Code for the blog: How to implement data quality checks with greatexpectations

1. Architecture

Our project involves building a dim_customer table from raw_customer and raw_state tables. We use sqlite3 as our data warehouse. The data flow architecture is pictured below:

flowchart TD
    A[raw_state] -->|transform| B0(non_validated_base_state)
    B0 --> B1{audit}
    B1 --> |Pass|B[base_state]
    B1 --> |Fail|A1[Raise Alert]
    C[raw_customer] -->|transform| D0(non_validated_base_customer)
    D0 --> D1{audit}
    D1 --> |Pass|D[base_customer]
    D1 --> |Fail|A11[Raise Alert]
    B --> E0(non_validated_dim_customer)
    D --> E0
    E0 --> E1{audit}
    E1 --> |Pass|F[dim_customer]
    E1 --> |Fail|A12[Raise Alert]
    F --> S[Success]
Loading

2. Setup

You can run this via

2.1. Github Codespaces

Simply click on this link and you will be able to run your own code space with this repository. Wait for a few minutes for codespaces to install all the packages in requirements.txt.
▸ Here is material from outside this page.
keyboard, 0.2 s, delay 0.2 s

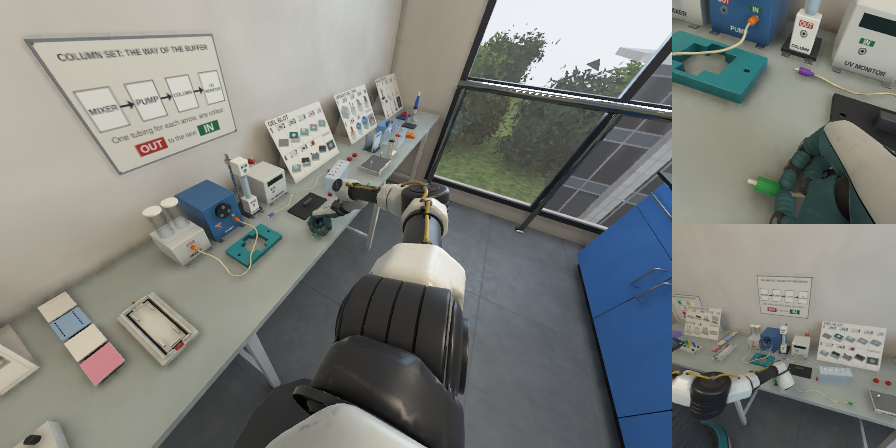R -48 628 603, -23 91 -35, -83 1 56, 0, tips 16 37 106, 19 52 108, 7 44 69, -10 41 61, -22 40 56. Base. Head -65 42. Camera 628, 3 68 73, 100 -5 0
Caution: Codespaces only have limited free availability

2.2. Locally with virtual environment

You can clone this repo and setup a virtual environment to run the code. You will need Python >= 3.10 and git installed.
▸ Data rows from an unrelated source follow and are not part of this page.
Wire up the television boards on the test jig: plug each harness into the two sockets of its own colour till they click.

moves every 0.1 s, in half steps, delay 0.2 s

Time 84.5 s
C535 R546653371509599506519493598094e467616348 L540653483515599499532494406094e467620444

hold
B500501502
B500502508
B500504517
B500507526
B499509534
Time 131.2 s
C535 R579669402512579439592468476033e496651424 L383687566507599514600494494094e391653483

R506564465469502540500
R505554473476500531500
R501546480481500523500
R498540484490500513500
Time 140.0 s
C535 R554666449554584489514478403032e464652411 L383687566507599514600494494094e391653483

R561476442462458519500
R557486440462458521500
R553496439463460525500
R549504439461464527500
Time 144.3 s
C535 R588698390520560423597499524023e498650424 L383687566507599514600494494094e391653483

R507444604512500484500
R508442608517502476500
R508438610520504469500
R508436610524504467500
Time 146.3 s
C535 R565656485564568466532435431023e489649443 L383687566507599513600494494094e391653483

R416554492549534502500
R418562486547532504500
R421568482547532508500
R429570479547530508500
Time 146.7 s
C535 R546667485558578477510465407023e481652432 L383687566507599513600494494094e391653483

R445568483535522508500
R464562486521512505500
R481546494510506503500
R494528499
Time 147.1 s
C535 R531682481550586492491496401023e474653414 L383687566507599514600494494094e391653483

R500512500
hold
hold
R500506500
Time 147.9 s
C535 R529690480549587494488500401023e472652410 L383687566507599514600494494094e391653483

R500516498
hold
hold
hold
git clone https://github.com/josephmachado/data-quality-w-greatexpectations.git
cd data-quality-w-greatexpectations
python -m venv ./env               
source env/bin/activate # use virtual environment
pip install -r requirements.txt

2.3. Create the tables necessary for the ETL

Once you have the environment ready (either via codespaces or locally), run the setup script that creates tables, and inserts data into them.
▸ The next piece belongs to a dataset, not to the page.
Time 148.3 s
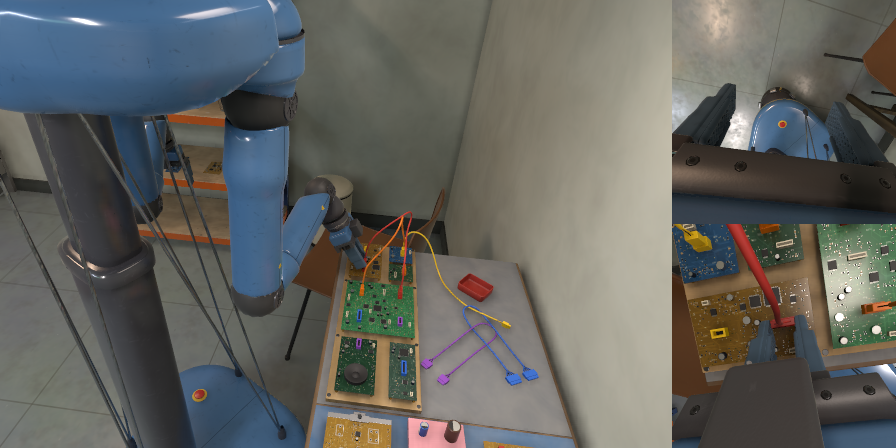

# in the data-quality-w-greatexpectations folder
./setup.sh

3. Run ETL

With the tables setup, you can run the ETL with the following command:

# in the data-quality-w-greatexpectations folder
python ecommerce/ecommerce/dim_customer_etl.py

This will run the ETL along with the greatexpectations validations.

4. Test ETL output

You can check that the ETL output is present with the following command.

sqlite3 ecommerce.db < ./setup/3-check-count.sql 

The above query should return

110
110
27

5. Validation results

The results of the validations will be stored in the ./ecommerce/ecommerce/gx/uncommitted/validations/dim_customer_dt_created_count/__none__.

Since the uncommitted folder is not included in the git repo, you will need to run the ETL atleast once for this folder to appear.